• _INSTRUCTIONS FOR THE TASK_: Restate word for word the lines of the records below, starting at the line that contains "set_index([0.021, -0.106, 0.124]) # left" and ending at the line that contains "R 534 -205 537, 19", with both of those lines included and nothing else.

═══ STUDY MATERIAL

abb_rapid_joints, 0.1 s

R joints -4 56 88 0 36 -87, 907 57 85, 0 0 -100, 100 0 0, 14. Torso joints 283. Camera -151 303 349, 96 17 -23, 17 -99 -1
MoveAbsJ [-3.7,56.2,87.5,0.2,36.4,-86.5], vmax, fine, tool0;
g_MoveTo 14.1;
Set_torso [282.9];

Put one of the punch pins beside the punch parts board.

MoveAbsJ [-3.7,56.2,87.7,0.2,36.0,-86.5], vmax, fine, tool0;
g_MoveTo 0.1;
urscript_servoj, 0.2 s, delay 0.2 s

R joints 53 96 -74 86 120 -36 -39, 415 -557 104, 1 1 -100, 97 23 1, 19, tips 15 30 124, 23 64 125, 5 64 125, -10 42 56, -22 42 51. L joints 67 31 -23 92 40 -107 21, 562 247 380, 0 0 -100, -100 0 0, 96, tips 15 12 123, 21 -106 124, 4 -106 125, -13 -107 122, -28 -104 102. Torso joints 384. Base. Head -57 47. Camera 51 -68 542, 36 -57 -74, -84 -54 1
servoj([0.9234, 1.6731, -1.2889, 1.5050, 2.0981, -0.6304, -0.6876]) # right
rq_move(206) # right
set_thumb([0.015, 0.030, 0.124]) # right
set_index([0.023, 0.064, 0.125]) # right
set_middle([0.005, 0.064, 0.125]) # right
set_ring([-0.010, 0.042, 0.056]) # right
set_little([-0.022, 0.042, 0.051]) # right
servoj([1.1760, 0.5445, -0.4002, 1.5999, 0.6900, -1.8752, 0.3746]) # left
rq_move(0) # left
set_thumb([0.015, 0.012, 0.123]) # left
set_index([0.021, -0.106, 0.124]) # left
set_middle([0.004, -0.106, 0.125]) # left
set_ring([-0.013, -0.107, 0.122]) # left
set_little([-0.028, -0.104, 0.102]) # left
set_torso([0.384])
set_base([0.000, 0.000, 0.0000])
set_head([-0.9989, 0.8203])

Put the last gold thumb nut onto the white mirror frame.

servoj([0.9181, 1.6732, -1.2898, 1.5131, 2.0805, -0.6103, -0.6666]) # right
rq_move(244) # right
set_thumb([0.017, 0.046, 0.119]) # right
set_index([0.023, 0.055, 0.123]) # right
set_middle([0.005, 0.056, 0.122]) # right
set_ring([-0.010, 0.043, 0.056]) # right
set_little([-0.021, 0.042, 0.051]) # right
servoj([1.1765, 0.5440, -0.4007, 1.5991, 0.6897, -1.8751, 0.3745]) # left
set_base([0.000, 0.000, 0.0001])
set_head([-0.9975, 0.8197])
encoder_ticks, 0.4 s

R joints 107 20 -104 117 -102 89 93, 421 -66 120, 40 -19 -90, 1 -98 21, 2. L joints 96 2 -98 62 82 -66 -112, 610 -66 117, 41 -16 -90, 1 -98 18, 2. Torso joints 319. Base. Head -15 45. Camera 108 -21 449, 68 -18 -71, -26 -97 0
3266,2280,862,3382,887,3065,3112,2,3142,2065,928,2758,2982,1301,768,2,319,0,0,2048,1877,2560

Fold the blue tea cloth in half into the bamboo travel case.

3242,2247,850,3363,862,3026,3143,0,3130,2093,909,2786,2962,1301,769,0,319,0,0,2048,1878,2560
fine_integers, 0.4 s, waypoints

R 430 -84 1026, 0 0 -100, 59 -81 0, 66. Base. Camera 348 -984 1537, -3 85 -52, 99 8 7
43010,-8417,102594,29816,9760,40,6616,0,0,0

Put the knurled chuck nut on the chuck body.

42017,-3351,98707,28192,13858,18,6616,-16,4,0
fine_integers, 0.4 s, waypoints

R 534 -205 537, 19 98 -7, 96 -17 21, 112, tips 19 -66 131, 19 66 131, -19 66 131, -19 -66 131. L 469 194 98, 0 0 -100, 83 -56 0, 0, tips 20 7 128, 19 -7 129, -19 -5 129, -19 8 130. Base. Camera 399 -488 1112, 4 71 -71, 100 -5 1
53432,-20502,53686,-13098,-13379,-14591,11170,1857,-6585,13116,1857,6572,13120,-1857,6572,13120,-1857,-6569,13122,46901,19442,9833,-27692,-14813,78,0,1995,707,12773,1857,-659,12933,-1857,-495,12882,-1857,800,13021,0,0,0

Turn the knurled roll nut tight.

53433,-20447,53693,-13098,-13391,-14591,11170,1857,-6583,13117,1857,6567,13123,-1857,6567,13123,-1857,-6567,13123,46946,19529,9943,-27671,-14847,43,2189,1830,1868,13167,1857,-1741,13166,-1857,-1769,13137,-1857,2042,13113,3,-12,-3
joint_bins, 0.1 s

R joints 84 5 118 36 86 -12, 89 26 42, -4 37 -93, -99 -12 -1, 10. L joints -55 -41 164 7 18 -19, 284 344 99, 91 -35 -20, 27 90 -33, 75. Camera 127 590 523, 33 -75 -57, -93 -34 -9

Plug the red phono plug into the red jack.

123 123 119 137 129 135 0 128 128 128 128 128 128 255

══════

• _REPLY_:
set_index([0.021, -0.106, 0.124]) # left
set_middle([0.004, -0.106, 0.125]) # left
set_ring([-0.013, -0.107, 0.122]) # left
set_little([-0.028, -0.104, 0.102]) # left
set_torso([0.384])
set_base([0.000, 0.000, 0.0000])
set_head([-0.9989, 0.8203])

Put the last gold thumb nut onto the white mirror frame.

servoj([0.9181, 1.6732, -1.2898, 1.5131, 2.0805, -0.6103, -0.6666]) # right
rq_move(244) # right
set_thumb([0.017, 0.046, 0.119]) # right
set_index([0.023, 0.055, 0.123]) # right
set_middle([0.005, 0.056, 0.122]) # right
set_ring([-0.010, 0.043, 0.056]) # right
set_little([-0.021, 0.042, 0.051]) # right
servoj([1.1765, 0.5440, -0.4007, 1.5991, 0.6897, -1.8751, 0.3745]) # left
set_base([0.000, 0.000, 0.0001])
set_head([-0.9975, 0.8197])
encoder_ticks, 0.4 s

R joints 107 20 -104 117 -102 89 93, 421 -66 120, 40 -19 -90, 1 -98 21, 2. L joints 96 2 -98 62 82 -66 -112, 610 -66 117, 41 -16 -90, 1 -98 18, 2. Torso joints 319. Base. Head -15 45. Camera 108 -21 449, 68 -18 -71, -26 -97 0
3266,2280,862,3382,887,3065,3112,2,3142,2065,928,2758,2982,1301,768,2,319,0,0,2048,1877,2560

Fold the blue tea cloth in half into the bamboo travel case.

3242,2247,850,3363,862,3026,3143,0,3130,2093,909,2786,2962,1301,769,0,319,0,0,2048,1878,2560
fine_integers, 0.4 s, waypoints

R 430 -84 1026, 0 0 -100, 59 -81 0, 66. Base. Camera 348 -984 1537, -3 85 -52, 99 8 7
43010,-8417,102594,29816,9760,40,6616,0,0,0

Put the knurled chuck nut on the chuck body.

42017,-3351,98707,28192,13858,18,6616,-16,4,0
fine_integers, 0.4 s, waypoints

R 534 -205 537, 19 98 -7, 96 -17 21, 112, tips 19 -66 131, 19 66 131, -19 66 131, -19 -66 131. L 469 194 98, 0 0 -100, 83 -56 0, 0, tips 20 7 128, 19 -7 129, -19 -5 129, -19 8 130. Base. Camera 399 -488 1112, 4 71 -71, 100 -5 1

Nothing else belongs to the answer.